Predator Prey¶
Predator Prey is available as a native four-variant PettingZoo family:
| Variant | Upstream alias | Default roles | World RGB |
|---|---|---|---|
open |
predator_prey__open |
3 predators, 10 prey | (152, 184, 3) |
alley_hunt |
predator_prey__alley_hunt |
5 predators, 8 prey | (184, 208, 3) |
orchard |
predator_prey__orchard |
5 predators, 8 prey | (152, 184, 3) |
random_forest |
predator_prey__random_forest |
5 predators, 8 prey | (152, 184, 3) |
All variants expose the same action order, stamina observation, native RGB
renderer, optional global observations, apple/acorn mechanics, predation, prey
group defense, and respawn behavior. random_forest expands upstream Q and
M map-helper cells on reset using the environment RNG.
Screenshots¶
| Variant | Screenshot |
|---|---|
| Open | ![]() |
| Alley Hunt | ![]() |
| Orchard | ![]() |
| Random Forest | ![]() |
API¶
See the generated Predator Prey API reference for signatures and public objects.

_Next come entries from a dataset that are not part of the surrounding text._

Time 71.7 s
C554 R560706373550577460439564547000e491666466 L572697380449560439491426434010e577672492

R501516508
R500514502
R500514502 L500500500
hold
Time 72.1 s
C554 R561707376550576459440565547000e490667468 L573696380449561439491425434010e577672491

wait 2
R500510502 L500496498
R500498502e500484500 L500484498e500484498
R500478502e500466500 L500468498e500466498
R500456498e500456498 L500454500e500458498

Use the family dispatcher:
from mp.predator_prey import env, parallel_env
parallel = parallel_env("orchard", render_mode="rgb_array")

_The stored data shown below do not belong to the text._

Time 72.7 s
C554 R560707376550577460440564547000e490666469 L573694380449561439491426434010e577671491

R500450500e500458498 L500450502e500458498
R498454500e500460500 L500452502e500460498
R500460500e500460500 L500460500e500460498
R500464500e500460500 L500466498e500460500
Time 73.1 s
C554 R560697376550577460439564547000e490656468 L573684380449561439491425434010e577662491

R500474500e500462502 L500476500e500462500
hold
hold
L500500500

aec = env("predator_prey__random_forest")
Or import a variant directly:
from mp.predator_prey.orchard import PredatorPreyOrchardConfig, parallel_env
config = PredatorPreyOrchardConfig(observation_mode="global")
env = parallel_env(config=config, render_mode="rgb_array")

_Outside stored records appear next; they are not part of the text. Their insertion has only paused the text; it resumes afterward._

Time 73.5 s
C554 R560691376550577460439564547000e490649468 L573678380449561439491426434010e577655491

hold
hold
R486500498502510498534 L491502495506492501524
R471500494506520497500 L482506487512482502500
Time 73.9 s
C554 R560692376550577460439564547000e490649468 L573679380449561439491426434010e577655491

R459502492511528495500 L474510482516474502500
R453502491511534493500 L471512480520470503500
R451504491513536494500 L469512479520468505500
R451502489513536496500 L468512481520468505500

Agents are named player_0 through player_12. Each infos[agent] includes
meltingpot_player_index, preserving Melting Pot's 1-based player ID.
Actions and observations¶
The action space is Discrete(8):
| Action | Meaning |
|---|---|
0 |
no-op |
1 |
forward |
2 |
backward |
3 |
step left |
4 |
step right |
5 |
turn left |
6 |
turn right |
7 |
interact |
Default per-agent observations are:
| Key | Shape | Type |
|---|---|---|
RGB |
(88, 88, 3) |
uint8 |
STAMINA |
() |
float64 |
Pass observation_mode="global" to a variant config to return the full world
RGB frame as each agent's RGB observation.
Mechanics¶
Prey collect apples for +1. Prey can also pick up acorns, then interact while
fully rested to eat them over multiple frames for 18 total reward. Apples
regrow at 0.007; acorns regrow at 0.01.
Predators interact with the adjacent tile to eat prey. A prey is eaten when the nearby non-red, non-eating prey group is no larger than the nearby non-red predator group within radius 3. Predators can also eat other predators for no reward, costing the hitter stamina. Eaten avatars respawn after 200 frames.
Both roles use stamina. Costly actions drain stamina, no-ops recover stamina, and lower stamina bands slow action cadence. Prey can enter safe grass; predators cannot move onto it, but can still interact with prey on adjacent grass.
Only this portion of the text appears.